For all the times somebody broke my heart, I’ve broken my heart three times over. What am I talking about you ask? Coveting. I should’ve paid attention in Sunday school (sorry, Mrs. Fredericksen), as I’m pretty sure there is a Commandment against this. Coveting is worse than it sounds, in fact I didn’t even realize that I’d been doing it for all these years.
I am the master if relationships- relationships in my mind, that is. I meet a guy, date him, talk to him, things are all around going well. In my mind, however, I am already picturing the progression of this not-even-a-relationship’s relationship. In my mind I am imagining how he is going to fall hard for me, so hard that it will pain him to be away from me for long. On top of that, I picture that he will be a guy who actually treats me with respect, for once.
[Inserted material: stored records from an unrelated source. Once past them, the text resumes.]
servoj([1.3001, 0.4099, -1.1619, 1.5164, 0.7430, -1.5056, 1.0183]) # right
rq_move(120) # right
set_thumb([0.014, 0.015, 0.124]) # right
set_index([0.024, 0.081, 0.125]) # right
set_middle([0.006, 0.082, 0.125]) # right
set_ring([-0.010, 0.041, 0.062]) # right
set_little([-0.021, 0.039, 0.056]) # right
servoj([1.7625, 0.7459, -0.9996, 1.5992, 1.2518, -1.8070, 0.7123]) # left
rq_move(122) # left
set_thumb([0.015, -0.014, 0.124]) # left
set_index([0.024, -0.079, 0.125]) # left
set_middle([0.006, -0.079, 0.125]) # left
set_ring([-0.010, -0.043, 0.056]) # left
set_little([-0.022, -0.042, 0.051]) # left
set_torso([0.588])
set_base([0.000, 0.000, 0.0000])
It starts off good, but then suddenly comes a landslide and he falls off of a cliff. He stops calling. I can’t figure out why. Doesn’t he want everything to fall into place the way I’d pictured it? Doesn’t he want to fall in love with me and see how wonderful and caring of a person I am? Especially to a guy who deserves my adoration… Doesn’t he know what he’s missing? Doesn’t he want to go with me to Vermont for the weekend like I’d planned we’d do in a month or two? And what about Valentine’s day? Wasn’t he going to be my date? This is my internal dialogue, I want to make that clear. He did not disappear because I vocalized this, no. These thoughts never left my mind, until now, of course.